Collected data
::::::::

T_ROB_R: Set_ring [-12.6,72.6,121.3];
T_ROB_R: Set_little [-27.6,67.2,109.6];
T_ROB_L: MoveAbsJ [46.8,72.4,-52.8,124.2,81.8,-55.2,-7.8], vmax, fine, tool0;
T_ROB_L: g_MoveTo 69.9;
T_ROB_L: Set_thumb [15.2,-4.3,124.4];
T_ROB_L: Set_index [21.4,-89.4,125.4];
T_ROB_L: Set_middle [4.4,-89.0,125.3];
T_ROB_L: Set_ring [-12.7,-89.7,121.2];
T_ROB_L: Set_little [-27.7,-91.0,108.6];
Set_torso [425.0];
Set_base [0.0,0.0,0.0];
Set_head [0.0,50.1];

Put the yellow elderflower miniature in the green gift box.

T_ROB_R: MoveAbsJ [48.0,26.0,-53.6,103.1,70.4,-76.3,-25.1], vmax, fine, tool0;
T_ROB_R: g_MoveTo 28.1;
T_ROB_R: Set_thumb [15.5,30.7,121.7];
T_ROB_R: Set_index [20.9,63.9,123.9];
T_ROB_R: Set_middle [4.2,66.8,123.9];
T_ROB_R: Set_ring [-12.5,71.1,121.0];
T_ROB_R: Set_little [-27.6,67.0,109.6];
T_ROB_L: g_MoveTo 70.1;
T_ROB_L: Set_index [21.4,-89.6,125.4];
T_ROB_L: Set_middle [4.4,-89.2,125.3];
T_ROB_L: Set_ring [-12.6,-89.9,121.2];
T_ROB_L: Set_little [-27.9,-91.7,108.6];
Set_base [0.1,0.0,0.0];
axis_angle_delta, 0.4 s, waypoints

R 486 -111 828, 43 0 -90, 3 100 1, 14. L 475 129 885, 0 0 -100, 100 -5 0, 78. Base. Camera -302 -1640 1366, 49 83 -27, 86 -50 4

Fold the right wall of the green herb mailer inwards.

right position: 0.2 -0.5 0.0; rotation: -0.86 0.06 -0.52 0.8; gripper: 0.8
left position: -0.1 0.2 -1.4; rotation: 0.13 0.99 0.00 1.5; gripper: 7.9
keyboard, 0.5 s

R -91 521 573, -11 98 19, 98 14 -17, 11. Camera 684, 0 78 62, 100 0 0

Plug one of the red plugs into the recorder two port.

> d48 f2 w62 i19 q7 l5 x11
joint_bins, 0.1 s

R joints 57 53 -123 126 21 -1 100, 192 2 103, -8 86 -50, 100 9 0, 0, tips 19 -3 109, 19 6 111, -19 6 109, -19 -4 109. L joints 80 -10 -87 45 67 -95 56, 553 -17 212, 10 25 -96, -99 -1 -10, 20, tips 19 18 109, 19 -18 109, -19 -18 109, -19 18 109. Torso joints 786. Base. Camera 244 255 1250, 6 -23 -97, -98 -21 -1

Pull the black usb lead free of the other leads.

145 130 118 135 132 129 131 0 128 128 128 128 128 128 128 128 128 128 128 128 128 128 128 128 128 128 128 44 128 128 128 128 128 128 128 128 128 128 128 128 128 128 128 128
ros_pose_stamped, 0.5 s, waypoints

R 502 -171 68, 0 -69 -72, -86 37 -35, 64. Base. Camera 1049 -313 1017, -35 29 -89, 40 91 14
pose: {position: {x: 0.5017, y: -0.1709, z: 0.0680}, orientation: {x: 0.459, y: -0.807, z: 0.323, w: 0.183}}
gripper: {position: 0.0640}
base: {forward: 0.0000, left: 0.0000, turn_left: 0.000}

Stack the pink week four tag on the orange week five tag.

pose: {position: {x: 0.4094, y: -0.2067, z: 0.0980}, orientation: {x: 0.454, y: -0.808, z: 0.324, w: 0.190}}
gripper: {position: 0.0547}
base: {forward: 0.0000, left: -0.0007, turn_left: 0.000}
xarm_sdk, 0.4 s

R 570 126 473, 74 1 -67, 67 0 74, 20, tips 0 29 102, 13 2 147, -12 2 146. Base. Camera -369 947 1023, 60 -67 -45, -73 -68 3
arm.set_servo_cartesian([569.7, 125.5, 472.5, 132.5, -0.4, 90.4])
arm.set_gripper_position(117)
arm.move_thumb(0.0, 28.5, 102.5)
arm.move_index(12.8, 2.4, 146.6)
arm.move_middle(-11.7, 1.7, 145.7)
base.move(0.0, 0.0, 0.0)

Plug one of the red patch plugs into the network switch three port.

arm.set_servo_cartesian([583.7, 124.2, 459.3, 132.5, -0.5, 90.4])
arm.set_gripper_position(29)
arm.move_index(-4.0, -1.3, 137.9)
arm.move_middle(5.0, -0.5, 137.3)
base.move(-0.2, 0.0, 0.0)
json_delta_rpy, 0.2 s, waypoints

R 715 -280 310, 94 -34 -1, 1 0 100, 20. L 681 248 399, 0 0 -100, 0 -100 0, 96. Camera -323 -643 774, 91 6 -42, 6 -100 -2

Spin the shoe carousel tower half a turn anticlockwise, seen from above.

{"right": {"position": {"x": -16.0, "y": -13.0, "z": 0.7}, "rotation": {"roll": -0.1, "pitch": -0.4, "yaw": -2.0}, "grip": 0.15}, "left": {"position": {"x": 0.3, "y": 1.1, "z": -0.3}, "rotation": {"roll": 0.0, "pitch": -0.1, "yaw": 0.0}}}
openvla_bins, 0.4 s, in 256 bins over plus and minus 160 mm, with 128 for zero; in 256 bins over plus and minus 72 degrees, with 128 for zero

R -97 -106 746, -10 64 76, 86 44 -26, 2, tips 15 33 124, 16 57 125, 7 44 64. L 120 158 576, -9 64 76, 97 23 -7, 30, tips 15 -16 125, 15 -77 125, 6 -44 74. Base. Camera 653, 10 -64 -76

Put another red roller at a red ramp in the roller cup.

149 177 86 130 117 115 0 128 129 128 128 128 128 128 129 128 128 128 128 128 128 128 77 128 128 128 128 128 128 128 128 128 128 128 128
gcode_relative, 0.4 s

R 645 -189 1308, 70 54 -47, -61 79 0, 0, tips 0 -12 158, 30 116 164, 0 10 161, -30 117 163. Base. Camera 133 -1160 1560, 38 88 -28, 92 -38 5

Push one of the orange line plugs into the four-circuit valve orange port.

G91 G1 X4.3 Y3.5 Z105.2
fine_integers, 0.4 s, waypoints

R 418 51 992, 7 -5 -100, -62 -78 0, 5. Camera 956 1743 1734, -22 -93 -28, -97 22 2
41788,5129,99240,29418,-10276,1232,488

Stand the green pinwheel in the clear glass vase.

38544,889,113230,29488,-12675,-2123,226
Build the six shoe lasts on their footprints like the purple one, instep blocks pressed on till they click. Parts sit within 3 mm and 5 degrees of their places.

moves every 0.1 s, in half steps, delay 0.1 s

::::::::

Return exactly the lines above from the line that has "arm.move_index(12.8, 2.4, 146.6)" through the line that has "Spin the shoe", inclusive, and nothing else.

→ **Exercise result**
arm.move_index(12.8, 2.4, 146.6)
arm.move_middle(-11.7, 1.7, 145.7)
base.move(0.0, 0.0, 0.0)

Plug one of the red patch plugs into the network switch three port.

arm.set_servo_cartesian([583.7, 124.2, 459.3, 132.5, -0.5, 90.4])
arm.set_gripper_position(29)
arm.move_index(-4.0, -1.3, 137.9)
arm.move_middle(5.0, -0.5, 137.3)
base.move(-0.2, 0.0, 0.0)
json_delta_rpy, 0.2 s, waypoints

R 715 -280 310, 94 -34 -1, 1 0 100, 20. L 681 248 399, 0 0 -100, 0 -100 0, 96. Camera -323 -643 774, 91 6 -42, 6 -100 -2

Spin the shoe carousel tower half a turn anticlockwise, seen from above.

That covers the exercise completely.